第二天一早,天刚蒙蒙亮,她顶着两个巨大的黑眼圈和苍白得吓人的脸色,如同行尸走肉般走出了家门。她没有去单位,而是径直走向了附近的派出所。

她必须说出来。无论警察信不信,无论别人会不会把她当成疯子,她都必须说出来!否则,她真的会疯,会被那个噩梦活活折磨死!

派出所的值班民警看着眼前这个形容枯槁、眼神涣散、说话语无伦次又带着歇斯底里颤抖的女人,听着她讲述连续七天梦到弟弟满身是血、诉说寒冷和怨恨、并指出埋尸地点的诡异“故事”,第一反应是愕然,然后是深深的怀疑。

“同志,您先冷静点,喝口水。”年轻的民警给她倒了杯热水,试图安抚她,“您是不是最近太累了?或者家里有什么烦心事?梦嘛,都是假的,当不得真。”

“不!不是假的!”张燕猛地抓住民警的胳膊,手指冰冷得像铁钳,眼睛里迸发出一种骇人的光芒,“是真的!我弟弟肯定出事了!他就在那儿!在那个地方!冷!他说冷!你们去查查!求求你们去那个地方看看啊!”

她的情绪再次失控,声音尖利,引得派出所里其他人都看了过来。

民警很为难。凭借一个噩梦就出警,还是跨省的去调查一个可能根本不存在的地点?这不符合程序,也太过荒诞。他们耐心地询问她弟弟的姓名、籍贯、在吉林的具体地址、联系方式、最后联系时间以及可能的社会关系。

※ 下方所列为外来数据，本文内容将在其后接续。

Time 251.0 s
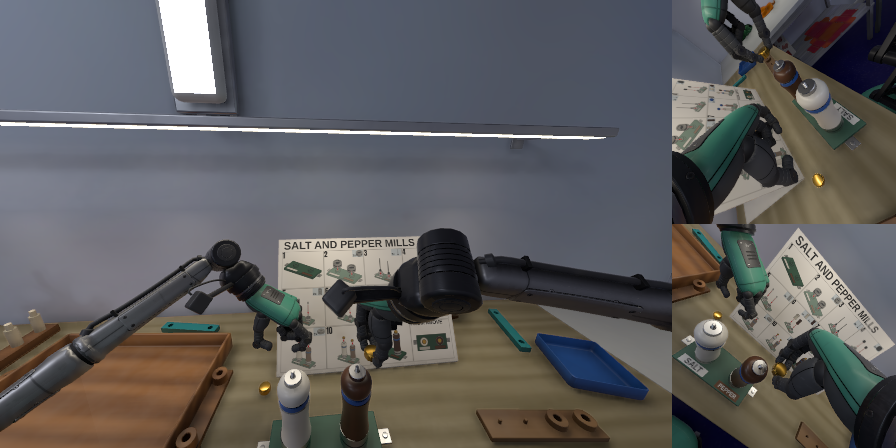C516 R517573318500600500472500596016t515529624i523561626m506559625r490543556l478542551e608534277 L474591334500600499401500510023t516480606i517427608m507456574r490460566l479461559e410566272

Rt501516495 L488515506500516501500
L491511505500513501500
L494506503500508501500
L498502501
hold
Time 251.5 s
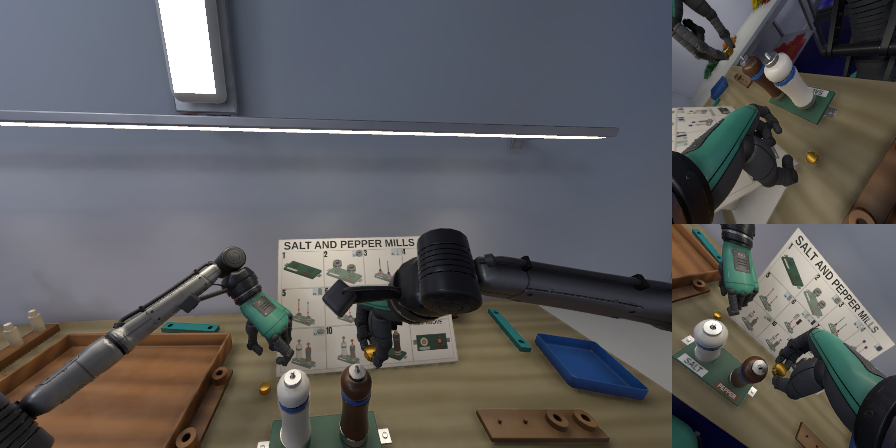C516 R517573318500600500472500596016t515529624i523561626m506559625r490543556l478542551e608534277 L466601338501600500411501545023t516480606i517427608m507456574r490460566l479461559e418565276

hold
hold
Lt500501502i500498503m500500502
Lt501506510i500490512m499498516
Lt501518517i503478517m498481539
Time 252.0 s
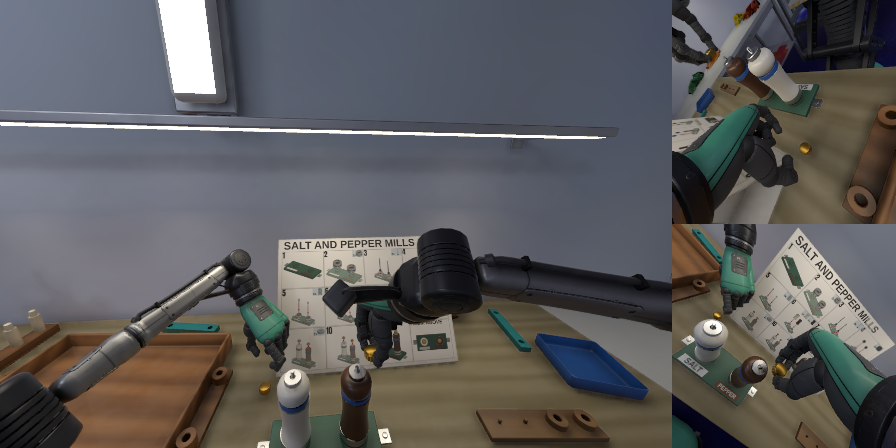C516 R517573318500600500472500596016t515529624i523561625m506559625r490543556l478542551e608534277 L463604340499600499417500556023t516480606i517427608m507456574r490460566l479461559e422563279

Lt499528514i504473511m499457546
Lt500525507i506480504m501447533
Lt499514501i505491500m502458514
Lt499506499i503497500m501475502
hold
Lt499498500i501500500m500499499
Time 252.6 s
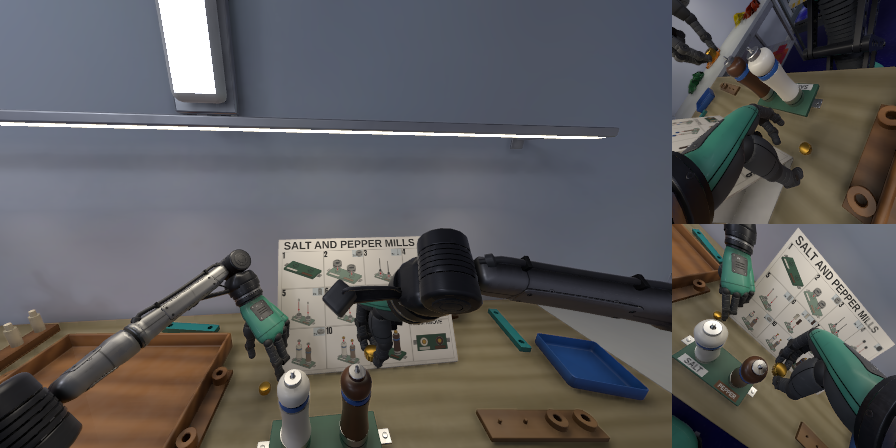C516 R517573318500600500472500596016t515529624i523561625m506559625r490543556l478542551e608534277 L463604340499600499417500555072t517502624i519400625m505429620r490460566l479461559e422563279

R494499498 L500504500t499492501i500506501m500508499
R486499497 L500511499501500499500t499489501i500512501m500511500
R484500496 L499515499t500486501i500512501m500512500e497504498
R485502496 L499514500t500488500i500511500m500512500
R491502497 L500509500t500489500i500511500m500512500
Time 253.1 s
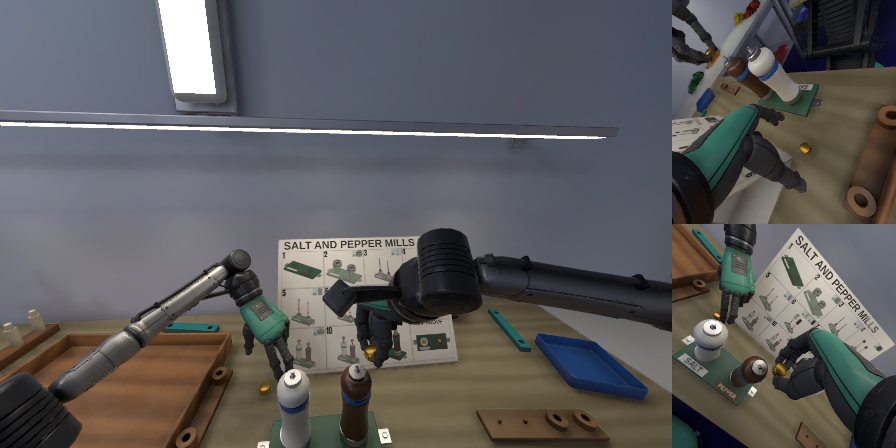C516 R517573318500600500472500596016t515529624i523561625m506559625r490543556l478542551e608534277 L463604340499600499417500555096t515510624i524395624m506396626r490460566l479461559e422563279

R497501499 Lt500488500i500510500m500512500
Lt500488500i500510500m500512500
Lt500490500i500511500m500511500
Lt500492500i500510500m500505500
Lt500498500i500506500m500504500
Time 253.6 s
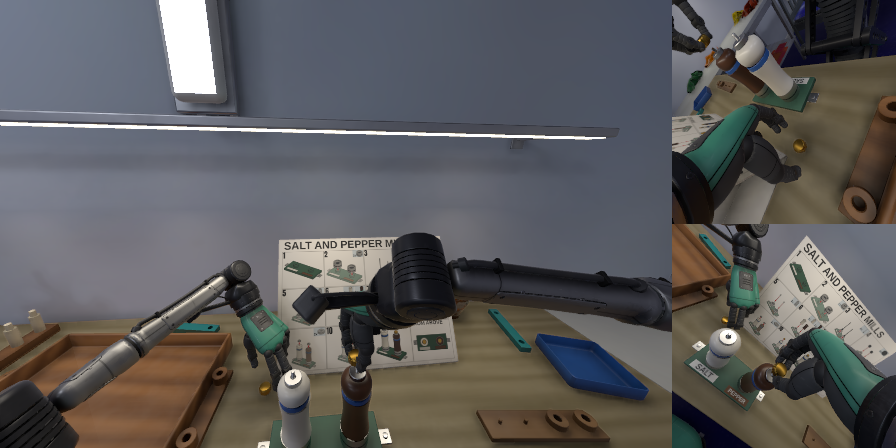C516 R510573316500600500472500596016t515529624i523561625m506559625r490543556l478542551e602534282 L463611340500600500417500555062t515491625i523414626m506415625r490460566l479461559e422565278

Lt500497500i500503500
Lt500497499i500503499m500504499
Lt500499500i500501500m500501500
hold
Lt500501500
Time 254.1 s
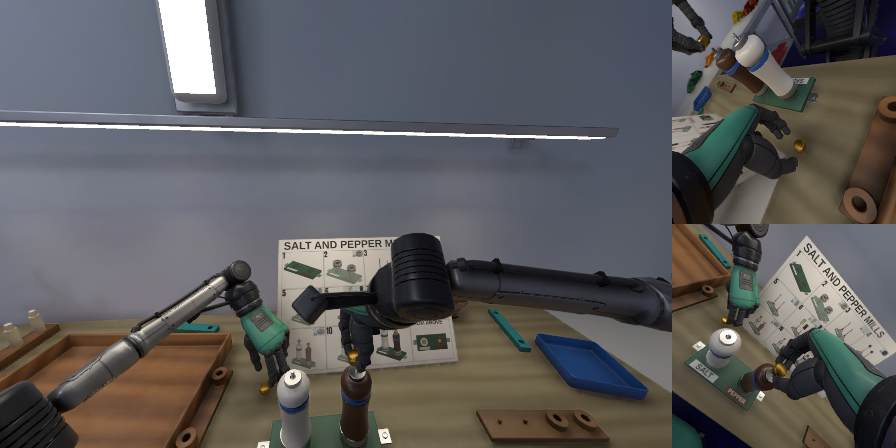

张燕断断续续地提供了张大成的名字和大概在长白山脚下一个镇子做山货生意的情况,但具体地址她说不清,只说弟弟经常到处跑。电话一直打不通。

民警按照程序,尝试联系吉林警方协助核查张大成此人及其近期情况。但这种基于一个噩梦的非紧急协查,需要时间,而且优先级很低。

接待她的民警只能尽量安抚,建议她先回家休息,等消息,或者联系在吉林的亲戚朋友先去弟弟家看看情况。

张燕失魂落魄地走出派出所,民警公式化的安抚和眼神中那掩饰不住的“这女人疯了”的意味,像是一盆冷水,浇灭了她最后一丝希望。阳光照在身上,她却感觉不到丝毫暖意,只有一种彻头彻尾的冰冷和孤立无援。

她回到那个冷冰冰、空荡荡的家,看着纸上自己画的那个模糊的草图——残破矮墙,半截枕木。弟弟那双流血的眼睛仿佛又在眼前浮现。

“姐……冷……好冷啊……”

“就在这儿……挖开它……”

恶魔般的低语再次萦绕在耳边。

她蜷缩在沙发上,用毯子把自己紧紧裹住,睁大眼睛看着窗外明亮的天空,不敢闭上。眼泪已经流干了,只剩下麻木的恐惧和一种深刻的、令人窒息的绝望。她的精神世界,已经处于崩碎的边缘,只剩下最后一丝微弱的理智在苦苦支撑。

而远在吉林长白山下的那片荒芜之地,在新覆的泥土之下,无尽的寒冷和怨恨正在沉淀、发酵,并通过某种常人无法理解的隐秘联系,跨越千山万水,夜复一夜地,精准地投射进至亲的梦境深处,执拗地、疯狂地传递着死亡的信息。

亡者无法安息,生者不得安宁。无形的噩梦之痕,正悄然侵蚀着现实世界的边界。